The life-sized statue which clearly showed that Bergant’s primary talent lay in sculpting held a commanding presence. It seemed so alive that I thought the woman could see me – not with her eyes, which were closed, but with the groping fingers of her right hand, her shapes and features. The carver explained that Zora Bergant, his wife (whom he met in the same workshop in 1940), had brought the blind woman to Bajtica to have her portrait done – and just before the statue was completed, the woman carefully traced the lines of the statue from the headscarf to the ground, and said that it was a quite good liking but that something was wrong with the nose. Indeed, it was the nose that had yet to be finished… 

When the statue was completed, she inspected it again. She said it made her shudder because it was as if she was facing a woman who was her exact replica.

The statue’s eeriness may extend beyond the woman’s personal reaction: in this impressive sculpture, Bergant modelled the visible world through the absence of vision, needing only a pair of closed eyes to channel the subject’s uncertain, fumbling body into a gaze of irresistible intensity.

An excerpt from the book "WOODCARVER MAKS BERGANT, A LIFE DEDICATED TO BEAUTY"

 

Author:

Miklavž Komelj

 

Artwork Details:

Plaster | Lifesized Statue | 1949

Photo:

Žiga Mihelčič

But there was something else that shook me even more – a mysterious creature in the corner, whose presence and radiating white light dominated the place. This was a white plaster statue, a stunning life-sized portrait of an old blind woman with a headscarf and a groping hand, to which Bergant always referred as a living being; it was Marjanca. 

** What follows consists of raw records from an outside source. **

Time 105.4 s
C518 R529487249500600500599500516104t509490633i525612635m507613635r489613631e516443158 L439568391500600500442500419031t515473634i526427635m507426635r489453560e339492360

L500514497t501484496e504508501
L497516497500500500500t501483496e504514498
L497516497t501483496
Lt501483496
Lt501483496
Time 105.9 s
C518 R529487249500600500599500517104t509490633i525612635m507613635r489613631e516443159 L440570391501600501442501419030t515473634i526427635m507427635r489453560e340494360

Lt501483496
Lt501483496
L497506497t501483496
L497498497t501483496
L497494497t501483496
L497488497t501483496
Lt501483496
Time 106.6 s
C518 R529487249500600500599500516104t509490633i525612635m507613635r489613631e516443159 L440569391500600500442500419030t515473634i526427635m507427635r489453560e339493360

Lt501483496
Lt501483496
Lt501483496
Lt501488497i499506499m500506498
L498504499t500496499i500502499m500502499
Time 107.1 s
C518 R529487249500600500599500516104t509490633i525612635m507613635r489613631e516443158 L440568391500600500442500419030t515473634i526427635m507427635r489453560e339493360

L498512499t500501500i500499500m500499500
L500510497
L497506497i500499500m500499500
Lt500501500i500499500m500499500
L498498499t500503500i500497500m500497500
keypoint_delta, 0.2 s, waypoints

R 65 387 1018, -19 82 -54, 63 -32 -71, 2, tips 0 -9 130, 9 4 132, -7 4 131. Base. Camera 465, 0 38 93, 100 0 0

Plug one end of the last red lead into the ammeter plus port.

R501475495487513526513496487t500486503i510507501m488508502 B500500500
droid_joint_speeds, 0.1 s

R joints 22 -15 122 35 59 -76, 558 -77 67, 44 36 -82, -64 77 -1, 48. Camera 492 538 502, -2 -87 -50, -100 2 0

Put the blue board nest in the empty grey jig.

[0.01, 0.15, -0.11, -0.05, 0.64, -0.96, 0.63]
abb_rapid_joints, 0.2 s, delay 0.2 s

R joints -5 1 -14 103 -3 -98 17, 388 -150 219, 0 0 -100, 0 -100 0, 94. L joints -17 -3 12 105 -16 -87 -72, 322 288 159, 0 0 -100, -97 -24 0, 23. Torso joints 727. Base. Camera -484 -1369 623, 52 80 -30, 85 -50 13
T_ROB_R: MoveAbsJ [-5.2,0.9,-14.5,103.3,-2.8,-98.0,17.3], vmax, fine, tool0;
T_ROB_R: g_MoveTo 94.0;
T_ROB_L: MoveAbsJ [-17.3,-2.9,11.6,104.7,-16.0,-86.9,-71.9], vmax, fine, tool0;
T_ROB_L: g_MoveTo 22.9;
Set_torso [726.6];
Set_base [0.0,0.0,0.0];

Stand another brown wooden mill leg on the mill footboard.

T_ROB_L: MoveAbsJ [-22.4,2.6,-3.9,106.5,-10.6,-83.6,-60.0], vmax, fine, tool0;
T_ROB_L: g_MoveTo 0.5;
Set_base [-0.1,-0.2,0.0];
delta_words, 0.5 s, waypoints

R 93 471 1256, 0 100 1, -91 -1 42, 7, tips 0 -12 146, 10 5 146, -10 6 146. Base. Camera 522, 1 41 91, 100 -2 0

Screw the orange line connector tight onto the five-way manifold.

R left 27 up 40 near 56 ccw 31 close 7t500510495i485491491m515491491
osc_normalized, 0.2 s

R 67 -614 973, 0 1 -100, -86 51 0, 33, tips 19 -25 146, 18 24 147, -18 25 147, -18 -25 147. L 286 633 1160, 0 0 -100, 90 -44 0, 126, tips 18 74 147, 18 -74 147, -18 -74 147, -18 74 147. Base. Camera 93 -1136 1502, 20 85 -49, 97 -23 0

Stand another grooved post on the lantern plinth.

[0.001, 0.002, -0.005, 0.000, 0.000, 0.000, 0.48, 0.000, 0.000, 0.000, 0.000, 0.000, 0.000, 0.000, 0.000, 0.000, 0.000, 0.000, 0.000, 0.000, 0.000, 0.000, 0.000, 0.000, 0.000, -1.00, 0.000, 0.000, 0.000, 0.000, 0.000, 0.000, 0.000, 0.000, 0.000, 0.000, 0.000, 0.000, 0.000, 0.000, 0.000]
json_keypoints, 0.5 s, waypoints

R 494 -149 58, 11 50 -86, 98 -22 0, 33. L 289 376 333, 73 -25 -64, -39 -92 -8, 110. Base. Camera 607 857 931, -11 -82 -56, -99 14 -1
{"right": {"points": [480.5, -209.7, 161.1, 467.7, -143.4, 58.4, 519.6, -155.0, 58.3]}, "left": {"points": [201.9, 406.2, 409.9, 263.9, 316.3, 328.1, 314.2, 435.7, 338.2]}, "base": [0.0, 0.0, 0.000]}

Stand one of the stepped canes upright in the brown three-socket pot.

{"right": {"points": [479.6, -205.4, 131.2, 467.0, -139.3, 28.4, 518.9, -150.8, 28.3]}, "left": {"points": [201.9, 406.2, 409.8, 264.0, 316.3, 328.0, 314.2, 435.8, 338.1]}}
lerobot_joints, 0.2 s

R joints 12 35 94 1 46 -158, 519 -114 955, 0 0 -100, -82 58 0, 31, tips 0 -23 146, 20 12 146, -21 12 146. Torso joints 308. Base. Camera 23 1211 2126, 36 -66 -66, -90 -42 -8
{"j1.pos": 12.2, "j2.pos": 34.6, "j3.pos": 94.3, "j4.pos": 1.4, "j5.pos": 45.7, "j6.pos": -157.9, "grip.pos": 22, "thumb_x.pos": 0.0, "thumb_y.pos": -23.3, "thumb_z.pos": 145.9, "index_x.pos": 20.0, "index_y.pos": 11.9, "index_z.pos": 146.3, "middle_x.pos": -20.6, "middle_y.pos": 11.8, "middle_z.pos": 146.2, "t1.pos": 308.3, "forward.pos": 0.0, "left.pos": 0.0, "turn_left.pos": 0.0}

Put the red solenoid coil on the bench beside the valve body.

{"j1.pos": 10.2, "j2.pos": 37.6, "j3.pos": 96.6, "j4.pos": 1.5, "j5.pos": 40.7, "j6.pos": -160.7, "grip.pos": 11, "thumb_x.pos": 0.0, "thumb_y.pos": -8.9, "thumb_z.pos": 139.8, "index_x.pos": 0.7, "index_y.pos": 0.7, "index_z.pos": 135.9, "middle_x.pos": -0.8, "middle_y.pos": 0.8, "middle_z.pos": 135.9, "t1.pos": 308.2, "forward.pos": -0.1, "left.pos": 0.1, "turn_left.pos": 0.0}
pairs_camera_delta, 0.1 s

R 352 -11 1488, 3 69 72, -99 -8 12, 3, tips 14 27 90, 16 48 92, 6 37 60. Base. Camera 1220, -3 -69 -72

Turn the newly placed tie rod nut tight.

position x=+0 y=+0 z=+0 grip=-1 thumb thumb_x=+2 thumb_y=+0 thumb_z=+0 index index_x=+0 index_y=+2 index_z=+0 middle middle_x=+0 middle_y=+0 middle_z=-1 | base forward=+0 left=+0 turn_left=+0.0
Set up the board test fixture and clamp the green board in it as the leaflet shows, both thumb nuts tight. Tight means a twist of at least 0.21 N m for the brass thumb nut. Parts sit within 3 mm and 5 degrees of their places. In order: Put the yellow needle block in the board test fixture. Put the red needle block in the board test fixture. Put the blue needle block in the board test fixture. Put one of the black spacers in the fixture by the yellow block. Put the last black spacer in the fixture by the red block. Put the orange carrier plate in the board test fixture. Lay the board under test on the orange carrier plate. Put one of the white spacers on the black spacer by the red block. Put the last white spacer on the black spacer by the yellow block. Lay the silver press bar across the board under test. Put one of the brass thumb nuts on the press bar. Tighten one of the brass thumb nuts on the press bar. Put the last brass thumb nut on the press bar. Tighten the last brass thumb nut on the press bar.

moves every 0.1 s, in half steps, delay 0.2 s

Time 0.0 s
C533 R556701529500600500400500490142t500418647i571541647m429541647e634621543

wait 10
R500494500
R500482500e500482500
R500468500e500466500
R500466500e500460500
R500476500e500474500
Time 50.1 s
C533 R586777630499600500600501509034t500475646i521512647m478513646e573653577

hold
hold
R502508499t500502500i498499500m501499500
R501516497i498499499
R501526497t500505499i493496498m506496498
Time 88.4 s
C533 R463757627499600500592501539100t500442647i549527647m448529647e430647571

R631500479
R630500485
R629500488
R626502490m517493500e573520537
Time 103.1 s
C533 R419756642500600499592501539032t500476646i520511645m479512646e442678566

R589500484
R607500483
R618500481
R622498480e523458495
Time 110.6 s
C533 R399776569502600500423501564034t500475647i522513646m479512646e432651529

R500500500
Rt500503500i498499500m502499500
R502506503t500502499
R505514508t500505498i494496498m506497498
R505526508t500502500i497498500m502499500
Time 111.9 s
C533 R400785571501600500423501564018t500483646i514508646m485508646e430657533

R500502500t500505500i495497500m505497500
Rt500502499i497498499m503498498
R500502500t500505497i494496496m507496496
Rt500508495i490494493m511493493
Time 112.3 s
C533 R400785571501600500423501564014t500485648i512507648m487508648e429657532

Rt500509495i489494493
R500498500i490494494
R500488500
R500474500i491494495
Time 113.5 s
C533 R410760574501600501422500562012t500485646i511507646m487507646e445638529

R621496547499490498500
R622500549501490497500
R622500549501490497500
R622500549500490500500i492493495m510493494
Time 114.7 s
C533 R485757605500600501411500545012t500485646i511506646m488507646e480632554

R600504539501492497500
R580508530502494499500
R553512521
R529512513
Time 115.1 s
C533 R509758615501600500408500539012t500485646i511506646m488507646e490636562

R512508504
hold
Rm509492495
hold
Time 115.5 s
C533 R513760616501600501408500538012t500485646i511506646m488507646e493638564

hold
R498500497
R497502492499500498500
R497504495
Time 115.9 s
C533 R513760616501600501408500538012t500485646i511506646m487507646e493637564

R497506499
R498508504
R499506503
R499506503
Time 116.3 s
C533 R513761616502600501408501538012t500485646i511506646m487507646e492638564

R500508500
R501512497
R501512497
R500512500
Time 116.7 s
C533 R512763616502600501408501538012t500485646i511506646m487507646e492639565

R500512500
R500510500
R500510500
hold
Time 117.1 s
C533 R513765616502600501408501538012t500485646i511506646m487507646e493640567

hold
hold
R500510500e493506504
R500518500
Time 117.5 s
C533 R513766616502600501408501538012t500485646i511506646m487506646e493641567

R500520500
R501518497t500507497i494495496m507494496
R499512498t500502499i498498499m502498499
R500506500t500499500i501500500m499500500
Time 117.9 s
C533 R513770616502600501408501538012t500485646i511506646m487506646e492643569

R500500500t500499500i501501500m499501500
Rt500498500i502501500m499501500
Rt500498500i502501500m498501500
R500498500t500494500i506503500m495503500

Bergant talked about his model with genuine empathy.

He told me how isolated her life was, how she was teased and tormented by children, how she bred Turkish hens and roosters, and how once someone strangled a rooster in her presence; she did not see it but she could hear its neck bones snap. 

 

Bergant’s accounts about the old woman, who died under the wheels of a train, referenced to the mysterious statue so vividly that I felt as if I had entered the forbidden world of her blindness, which must have contained some secret knowledge so commonly attributed to ancient sightless bards. The uncompromising emotive presence of the blind woman allowed me to enter a completely different world in which she resided. And I shuddered at the thought that it was the world in which all sculptures must reside. I heard the cracking of bones; the gentle gesture of the subject’s hand and the friendly yet enigmatic face of the statue beckoned me to follow into another, dark existence, which I found strangely familiar. 

I left the master carver’s shop overwhelmed by a sensation for which I found the explanation years later in a poem by Rilke, who said that beauty was nothing but the hardly bearable beginning of terror.

Plečnik was the central figure in Bergant’s story about Marjanca.

On one of his visits to the workshop, when Bergant was absent, Plečnik wrote a few words of praise on a piece of paper and put it in the statue’s conveniently shaped left hand. The family has held on to the note, now yellowed with time, and treated it as a holy relic. Maks and Zora both spoke of Plečnik with great respect. Although years had passed since his death, it was as if they were talking about a person who had paid them a visit a day before. And even though Bergant only collaborated with Plečnik during the last five years of the architect’s life, and his personal carving style showed no sign of Plečnik’s influence afterwards, it seemed that Plečnik remained with him in spirit. Bergant’s son Damijan says that his father “learned to walk with Plečnik’s help.”